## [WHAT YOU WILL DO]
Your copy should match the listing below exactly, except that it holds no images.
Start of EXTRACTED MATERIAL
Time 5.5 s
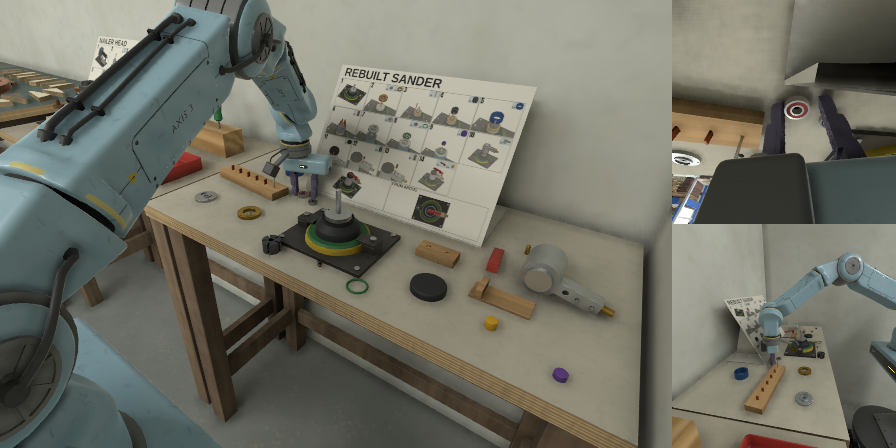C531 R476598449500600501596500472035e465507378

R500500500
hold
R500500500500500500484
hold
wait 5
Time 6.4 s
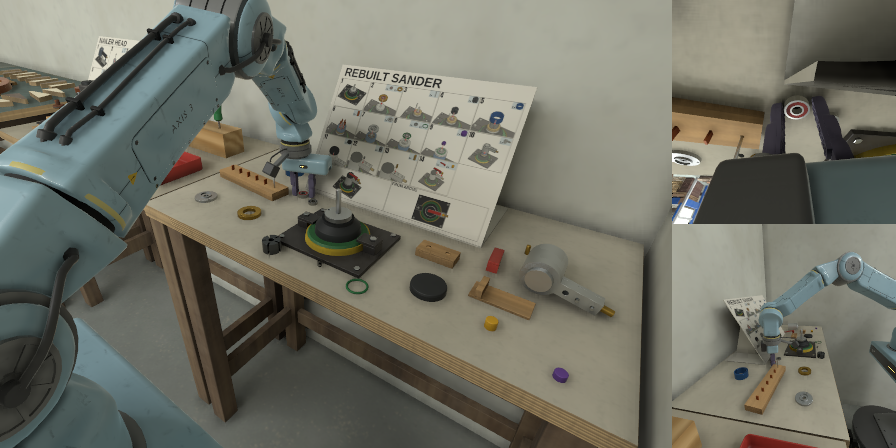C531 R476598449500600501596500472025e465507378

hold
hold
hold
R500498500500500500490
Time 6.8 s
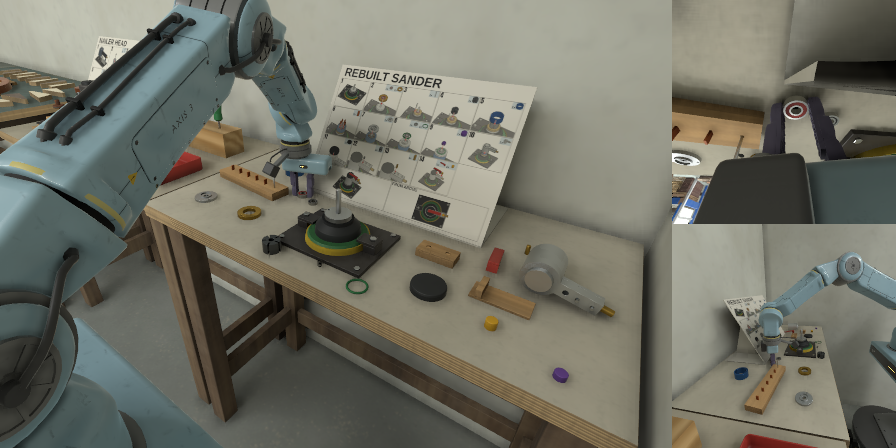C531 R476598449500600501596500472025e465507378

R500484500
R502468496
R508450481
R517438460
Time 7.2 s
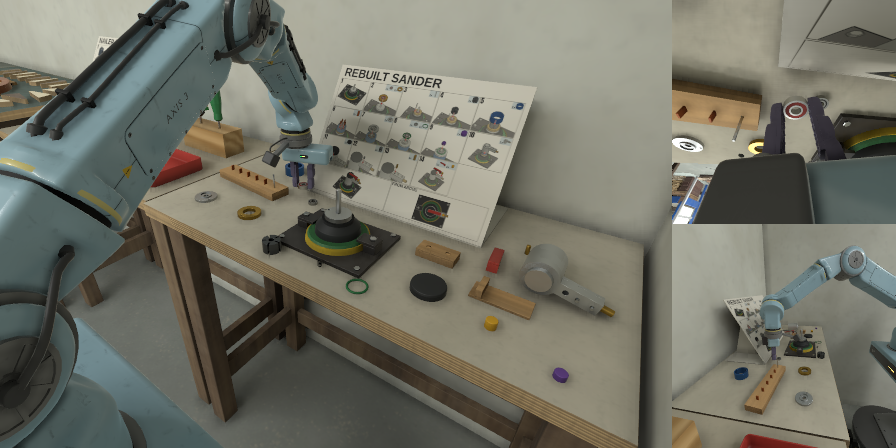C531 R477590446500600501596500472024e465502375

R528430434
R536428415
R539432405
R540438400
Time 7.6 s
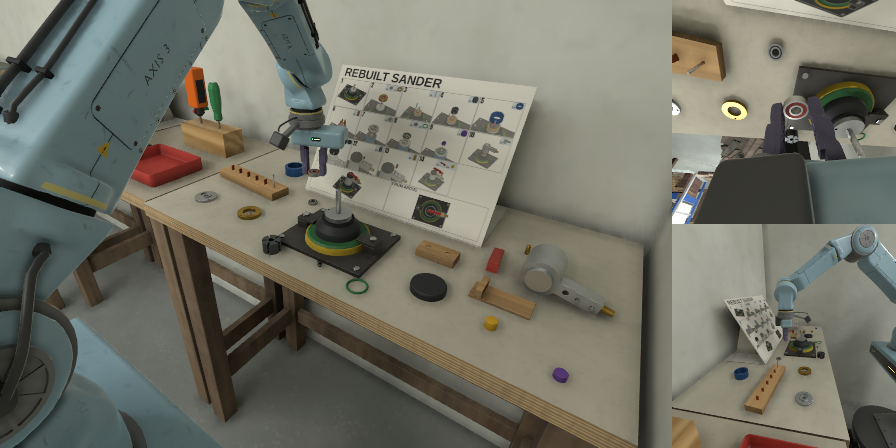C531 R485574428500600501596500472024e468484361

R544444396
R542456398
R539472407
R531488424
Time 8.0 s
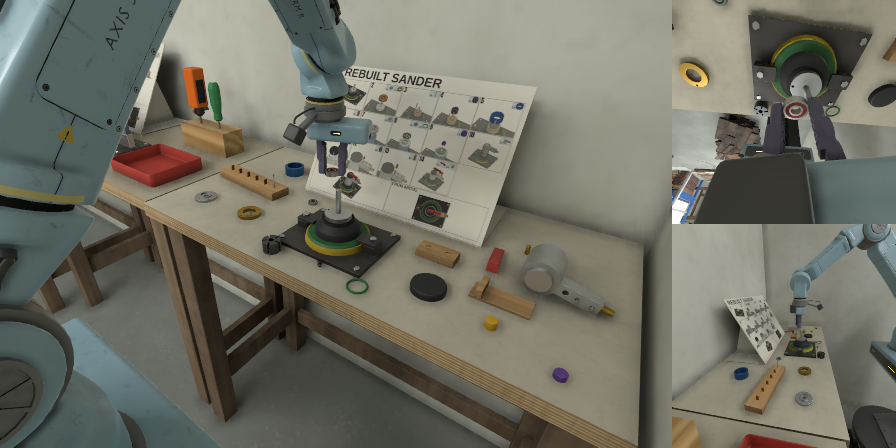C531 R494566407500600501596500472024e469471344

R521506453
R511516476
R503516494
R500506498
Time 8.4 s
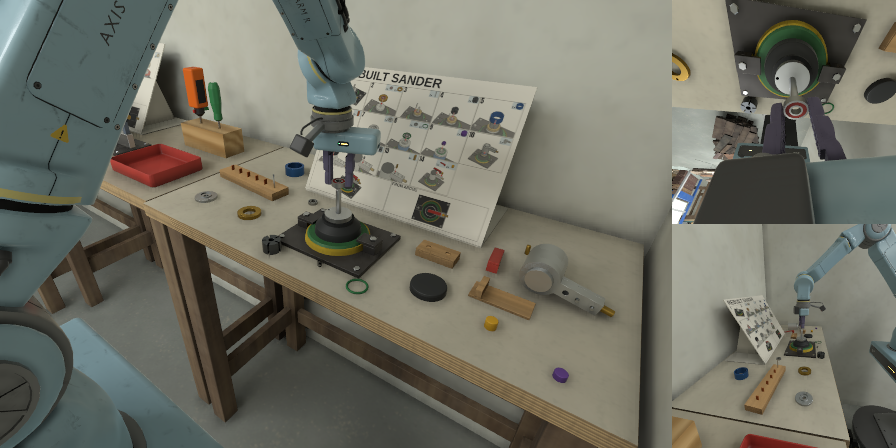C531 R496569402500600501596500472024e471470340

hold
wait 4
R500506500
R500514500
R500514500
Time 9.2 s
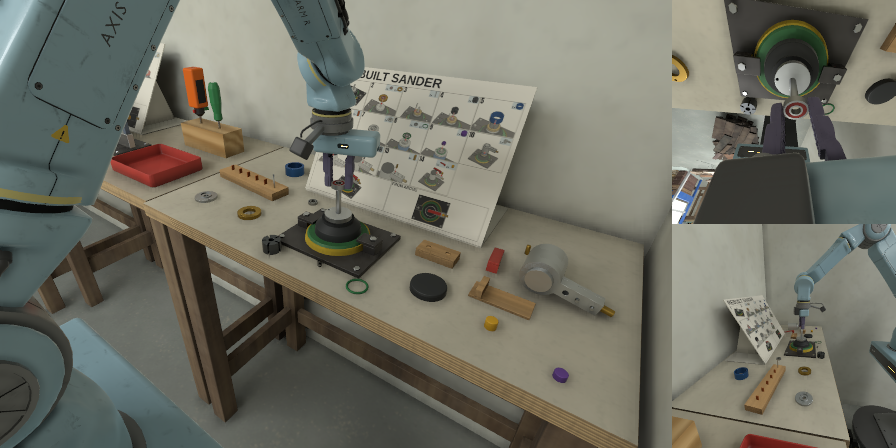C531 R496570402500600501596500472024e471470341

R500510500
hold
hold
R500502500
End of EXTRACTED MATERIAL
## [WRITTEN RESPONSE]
Time 5.5 s
C531 R476598449500600501596500472035e465507378

R500500500
hold
R500500500500500500484
hold
wait 5
Time 6.4 s
C531 R476598449500600501596500472025e465507378

hold
hold
hold
R500498500500500500490
Time 6.8 s
C531 R476598449500600501596500472025e465507378

R500484500
R502468496
R508450481
R517438460
Time 7.2 s
C531 R477590446500600501596500472024e465502375

R528430434
R536428415
R539432405
R540438400
Time 7.6 s
C531 R485574428500600501596500472024e468484361

R544444396
R542456398
R539472407
R531488424
Time 8.0 s
C531 R494566407500600501596500472024e469471344

R521506453
R511516476
R503516494
R500506498
Time 8.4 s
C531 R496569402500600501596500472024e471470340

hold
wait 4
R500506500
R500514500
R500514500
Time 9.2 s
C531 R496570402500600501596500472024e471470341

R500510500
hold
hold
R500502500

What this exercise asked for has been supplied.